Wednesday, May 18, 2011

Working With Kids Under Your Feet

I wonder why I fight working with my kids under my feet, and after thinking about it today I am going to stop it.

It is difficult. I sweep the kitchen floor, they mess up the pile. I mop the kitchen floor, they get it muddy. I vacuum the living room, they destroy the playroom. I spend most of my days cleaning, organizing, or sweeping. It stinks, but the alternative to a disastrous house is stinkier.
Not my house-way too neat to be here.


It is part of my life and my kids' daily routine, their mom keeping the house picked up. Aside from daily tidings, I also have the yucky bathrooms and laundry-type-ish-larger-projects. Outside, I clear out leaves from under the deck, scrape cobwebs, and sort the recycling. It is not glamorous, but unless you have hired help, you do it too.

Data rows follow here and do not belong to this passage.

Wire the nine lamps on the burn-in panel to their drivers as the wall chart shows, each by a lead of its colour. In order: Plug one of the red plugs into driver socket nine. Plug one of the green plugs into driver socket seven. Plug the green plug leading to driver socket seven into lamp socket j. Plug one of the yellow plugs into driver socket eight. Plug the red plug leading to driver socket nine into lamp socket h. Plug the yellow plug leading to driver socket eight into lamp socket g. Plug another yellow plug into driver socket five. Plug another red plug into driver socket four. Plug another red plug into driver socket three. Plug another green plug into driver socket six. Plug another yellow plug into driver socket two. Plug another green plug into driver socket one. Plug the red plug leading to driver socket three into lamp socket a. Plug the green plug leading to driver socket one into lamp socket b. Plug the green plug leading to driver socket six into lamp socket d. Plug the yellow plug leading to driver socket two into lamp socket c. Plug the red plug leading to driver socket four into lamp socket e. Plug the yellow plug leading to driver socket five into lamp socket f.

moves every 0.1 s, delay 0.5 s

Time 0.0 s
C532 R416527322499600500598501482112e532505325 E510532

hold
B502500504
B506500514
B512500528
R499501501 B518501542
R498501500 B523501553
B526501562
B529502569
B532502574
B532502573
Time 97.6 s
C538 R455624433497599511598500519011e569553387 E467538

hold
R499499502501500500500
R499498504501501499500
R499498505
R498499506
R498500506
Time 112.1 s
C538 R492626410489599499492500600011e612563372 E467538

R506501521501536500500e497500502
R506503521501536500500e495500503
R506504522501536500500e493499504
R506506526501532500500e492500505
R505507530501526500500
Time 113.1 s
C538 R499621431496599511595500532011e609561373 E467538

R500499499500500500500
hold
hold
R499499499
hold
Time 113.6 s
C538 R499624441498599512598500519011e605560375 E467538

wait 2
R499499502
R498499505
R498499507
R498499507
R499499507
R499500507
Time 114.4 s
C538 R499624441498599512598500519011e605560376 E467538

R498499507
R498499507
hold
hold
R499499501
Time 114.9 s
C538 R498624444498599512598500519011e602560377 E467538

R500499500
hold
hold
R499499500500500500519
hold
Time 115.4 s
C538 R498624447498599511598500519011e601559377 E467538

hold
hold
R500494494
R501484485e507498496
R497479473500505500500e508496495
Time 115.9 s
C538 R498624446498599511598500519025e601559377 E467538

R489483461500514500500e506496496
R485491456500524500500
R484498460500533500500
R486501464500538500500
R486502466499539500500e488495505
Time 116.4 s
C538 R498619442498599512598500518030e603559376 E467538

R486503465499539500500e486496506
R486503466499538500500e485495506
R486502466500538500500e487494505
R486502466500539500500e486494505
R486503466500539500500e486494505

Once upon a time, I thought that I needed to keep the kids away while I did these chores. Then the house got messier; as they got bigger, so did their messes. They stopped taking naps. I was going to have to clean into the night. I wanted to read to them during the day. Play board games. Anything but clean with them. It became inevitable that I would need to clean with my kids under my feet.

And that is ok because I can teach them while I sweep, just in different ways from the board games and books. Cleaning with my children under my feet teaches them:

1. Cleaning is real life. Real life is hard and you have to clean up the messes in it. The kids see me sweat when I sweep, and see me figure out how to get marker off the couch: problem-solving skills.

2. The kids help clean. I believe kids should have freedom from adult responsibilities, but they need to know how to clean up after themselves. Ty can pick up his cars and Za can pick up her plastic slinky collection. It's a balance thing.

3. My behavior is an example for my kids. This is a given with parenting, all of the time, but it really trickles down to small tasks like cleaning too. Getting frustrated with menial activities is a poor examples. Shipping them off to the couch when I want to vacuum a small spot, another poor example. Working together - someone getting the dustpan while another wipes the table? Ahhh, teachable mommy moment.

Cleaning and scrubbing the house is an everyday part of life, and I am now going to do it with my children under my feet.